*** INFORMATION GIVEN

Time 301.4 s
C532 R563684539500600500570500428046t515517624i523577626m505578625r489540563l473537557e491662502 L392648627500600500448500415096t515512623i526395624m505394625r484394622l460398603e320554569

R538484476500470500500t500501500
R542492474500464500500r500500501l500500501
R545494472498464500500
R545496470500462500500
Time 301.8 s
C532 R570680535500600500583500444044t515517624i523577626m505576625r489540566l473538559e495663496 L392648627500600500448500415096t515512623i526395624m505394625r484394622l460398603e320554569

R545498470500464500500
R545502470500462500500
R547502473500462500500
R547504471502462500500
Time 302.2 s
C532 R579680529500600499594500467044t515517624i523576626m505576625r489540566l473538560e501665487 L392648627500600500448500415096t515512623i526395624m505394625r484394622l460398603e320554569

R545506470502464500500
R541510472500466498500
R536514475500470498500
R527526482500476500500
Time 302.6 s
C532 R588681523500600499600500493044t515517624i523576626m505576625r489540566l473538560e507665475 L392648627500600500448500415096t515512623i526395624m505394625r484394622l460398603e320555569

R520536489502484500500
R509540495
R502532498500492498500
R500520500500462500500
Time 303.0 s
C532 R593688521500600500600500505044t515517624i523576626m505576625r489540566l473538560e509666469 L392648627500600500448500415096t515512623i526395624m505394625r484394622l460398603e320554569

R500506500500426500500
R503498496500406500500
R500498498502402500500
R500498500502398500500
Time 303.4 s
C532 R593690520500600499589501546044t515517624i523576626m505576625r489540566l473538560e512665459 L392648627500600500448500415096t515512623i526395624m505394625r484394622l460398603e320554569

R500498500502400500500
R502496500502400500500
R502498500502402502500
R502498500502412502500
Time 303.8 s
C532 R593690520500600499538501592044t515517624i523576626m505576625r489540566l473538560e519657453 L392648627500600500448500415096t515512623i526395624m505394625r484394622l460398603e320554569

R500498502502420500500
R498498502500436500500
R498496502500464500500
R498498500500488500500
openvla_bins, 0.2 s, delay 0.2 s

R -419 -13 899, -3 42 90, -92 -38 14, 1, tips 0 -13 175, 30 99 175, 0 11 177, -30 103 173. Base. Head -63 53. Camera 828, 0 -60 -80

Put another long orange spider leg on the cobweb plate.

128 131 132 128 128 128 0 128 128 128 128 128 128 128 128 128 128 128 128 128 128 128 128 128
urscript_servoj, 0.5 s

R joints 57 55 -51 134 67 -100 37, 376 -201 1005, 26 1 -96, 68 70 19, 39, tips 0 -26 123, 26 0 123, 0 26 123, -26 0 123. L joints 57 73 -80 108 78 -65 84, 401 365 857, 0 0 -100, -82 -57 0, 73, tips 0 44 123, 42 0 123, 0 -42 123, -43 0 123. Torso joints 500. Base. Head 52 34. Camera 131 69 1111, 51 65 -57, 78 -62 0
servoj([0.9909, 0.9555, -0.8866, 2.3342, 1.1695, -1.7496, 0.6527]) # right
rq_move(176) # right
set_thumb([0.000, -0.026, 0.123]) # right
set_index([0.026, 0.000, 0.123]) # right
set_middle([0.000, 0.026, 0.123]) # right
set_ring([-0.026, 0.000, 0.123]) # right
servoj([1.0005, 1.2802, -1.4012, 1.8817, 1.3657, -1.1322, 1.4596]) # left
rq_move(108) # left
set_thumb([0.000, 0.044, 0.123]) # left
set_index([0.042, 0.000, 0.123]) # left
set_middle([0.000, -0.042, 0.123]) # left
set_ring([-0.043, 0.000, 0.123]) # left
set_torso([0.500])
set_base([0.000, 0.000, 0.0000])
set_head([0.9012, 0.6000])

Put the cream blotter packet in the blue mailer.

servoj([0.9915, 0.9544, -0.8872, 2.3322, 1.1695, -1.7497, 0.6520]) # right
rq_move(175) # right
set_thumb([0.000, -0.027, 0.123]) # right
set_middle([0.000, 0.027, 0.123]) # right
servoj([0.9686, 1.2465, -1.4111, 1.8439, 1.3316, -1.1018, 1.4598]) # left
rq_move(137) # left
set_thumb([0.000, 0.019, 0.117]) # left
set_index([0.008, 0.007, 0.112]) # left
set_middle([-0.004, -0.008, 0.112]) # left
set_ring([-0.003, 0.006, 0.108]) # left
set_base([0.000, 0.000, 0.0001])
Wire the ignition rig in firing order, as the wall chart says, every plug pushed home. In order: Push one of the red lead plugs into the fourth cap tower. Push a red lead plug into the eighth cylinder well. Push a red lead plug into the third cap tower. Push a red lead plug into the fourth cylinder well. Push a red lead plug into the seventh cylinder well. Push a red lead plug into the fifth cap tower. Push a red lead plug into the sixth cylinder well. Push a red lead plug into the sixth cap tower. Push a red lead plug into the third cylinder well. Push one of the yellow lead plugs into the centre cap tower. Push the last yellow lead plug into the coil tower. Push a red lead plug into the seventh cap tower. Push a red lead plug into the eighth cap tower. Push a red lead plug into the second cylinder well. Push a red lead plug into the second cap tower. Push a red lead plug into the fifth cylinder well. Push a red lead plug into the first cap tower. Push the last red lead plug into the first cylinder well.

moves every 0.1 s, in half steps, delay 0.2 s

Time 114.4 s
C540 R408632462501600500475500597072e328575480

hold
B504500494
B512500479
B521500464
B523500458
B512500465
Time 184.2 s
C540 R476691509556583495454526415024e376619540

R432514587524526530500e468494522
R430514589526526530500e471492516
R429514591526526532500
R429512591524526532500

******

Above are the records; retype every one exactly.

Time 301.4 s
C532 R563684539500600500570500428046t515517624i523577626m505578625r489540563l473537557e491662502 L392648627500600500448500415096t515512623i526395624m505394625r484394622l460398603e320554569

R538484476500470500500t500501500
R542492474500464500500r500500501l500500501
R545494472498464500500
R545496470500462500500
Time 301.8 s
C532 R570680535500600500583500444044t515517624i523577626m505576625r489540566l473538559e495663496 L392648627500600500448500415096t515512623i526395624m505394625r484394622l460398603e320554569

R545498470500464500500
R545502470500462500500
R547502473500462500500
R547504471502462500500
Time 302.2 s
C532 R579680529500600499594500467044t515517624i523576626m505576625r489540566l473538560e501665487 L392648627500600500448500415096t515512623i526395624m505394625r484394622l460398603e320554569

R545506470502464500500
R541510472500466498500
R536514475500470498500
R527526482500476500500
Time 302.6 s
C532 R588681523500600499600500493044t515517624i523576626m505576625r489540566l473538560e507665475 L392648627500600500448500415096t515512623i526395624m505394625r484394622l460398603e320555569

R520536489502484500500
R509540495
R502532498500492498500
R500520500500462500500
Time 303.0 s
C532 R593688521500600500600500505044t515517624i523576626m505576625r489540566l473538560e509666469 L392648627500600500448500415096t515512623i526395624m505394625r484394622l460398603e320554569

R500506500500426500500
R503498496500406500500
R500498498502402500500
R500498500502398500500
Time 303.4 s
C532 R593690520500600499589501546044t515517624i523576626m505576625r489540566l473538560e512665459 L392648627500600500448500415096t515512623i526395624m505394625r484394622l460398603e320554569

R500498500502400500500
R502496500502400500500
R502498500502402502500
R502498500502412502500
Time 303.8 s
C532 R593690520500600499538501592044t515517624i523576626m505576625r489540566l473538560e519657453 L392648627500600500448500415096t515512623i526395624m505394625r484394622l460398603e320554569

R500498502502420500500
R498498502500436500500
R498496502500464500500
R498498500500488500500
openvla_bins, 0.2 s, delay 0.2 s

R -419 -13 899, -3 42 90, -92 -38 14, 1, tips 0 -13 175, 30 99 175, 0 11 177, -30 103 173. Base. Head -63 53. Camera 828, 0 -60 -80

Put another long orange spider leg on the cobweb plate.

128 131 132 128 128 128 0 128 128 128 128 128 128 128 128 128 128 128 128 128 128 128 128 128
urscript_servoj, 0.5 s

R joints 57 55 -51 134 67 -100 37, 376 -201 1005, 26 1 -96, 68 70 19, 39, tips 0 -26 123, 26 0 123, 0 26 123, -26 0 123. L joints 57 73 -80 108 78 -65 84, 401 365 857, 0 0 -100, -82 -57 0, 73, tips 0 44 123, 42 0 123, 0 -42 123, -43 0 123. Torso joints 500. Base. Head 52 34. Camera 131 69 1111, 51 65 -57, 78 -62 0
servoj([0.9909, 0.9555, -0.8866, 2.3342, 1.1695, -1.7496, 0.6527]) # right
rq_move(176) # right
set_thumb([0.000, -0.026, 0.123]) # right
set_index([0.026, 0.000, 0.123]) # right
set_middle([0.000, 0.026, 0.123]) # right
set_ring([-0.026, 0.000, 0.123]) # right
servoj([1.0005, 1.2802, -1.4012, 1.8817, 1.3657, -1.1322, 1.4596]) # left
rq_move(108) # left
set_thumb([0.000, 0.044, 0.123]) # left
set_index([0.042, 0.000, 0.123]) # left
set_middle([0.000, -0.042, 0.123]) # left
set_ring([-0.043, 0.000, 0.123]) # left
set_torso([0.500])
set_base([0.000, 0.000, 0.0000])
set_head([0.9012, 0.6000])

Put the cream blotter packet in the blue mailer.

servoj([0.9915, 0.9544, -0.8872, 2.3322, 1.1695, -1.7497, 0.6520]) # right
rq_move(175) # right
set_thumb([0.000, -0.027, 0.123]) # right
set_middle([0.000, 0.027, 0.123]) # right
servoj([0.9686, 1.2465, -1.4111, 1.8439, 1.3316, -1.1018, 1.4598]) # left
rq_move(137) # left
set_thumb([0.000, 0.019, 0.117]) # left
set_index([0.008, 0.007, 0.112]) # left
set_middle([-0.004, -0.008, 0.112]) # left
set_ring([-0.003, 0.006, 0.108]) # left
set_base([0.000, 0.000, 0.0001])
Wire the ignition rig in firing order, as the wall chart says, every plug pushed home. In order: Push one of the red lead plugs into the fourth cap tower. Push a red lead plug into the eighth cylinder well. Push a red lead plug into the third cap tower. Push a red lead plug into the fourth cylinder well. Push a red lead plug into the seventh cylinder well. Push a red lead plug into the fifth cap tower. Push a red lead plug into the sixth cylinder well. Push a red lead plug into the sixth cap tower. Push a red lead plug into the third cylinder well. Push one of the yellow lead plugs into the centre cap tower. Push the last yellow lead plug into the coil tower. Push a red lead plug into the seventh cap tower. Push a red lead plug into the eighth cap tower. Push a red lead plug into the second cylinder well. Push a red lead plug into the second cap tower. Push a red lead plug into the fifth cylinder well. Push a red lead plug into the first cap tower. Push the last red lead plug into the first cylinder well.

moves every 0.1 s, in half steps, delay 0.2 s

Time 114.4 s
C540 R408632462501600500475500597072e328575480

hold
B504500494
B512500479
B521500464
B523500458
B512500465
Time 184.2 s
C540 R476691509556583495454526415024e376619540

R432514587524526530500e468494522
R430514589526526530500e471492516
R429514591526526532500
R429512591524526532500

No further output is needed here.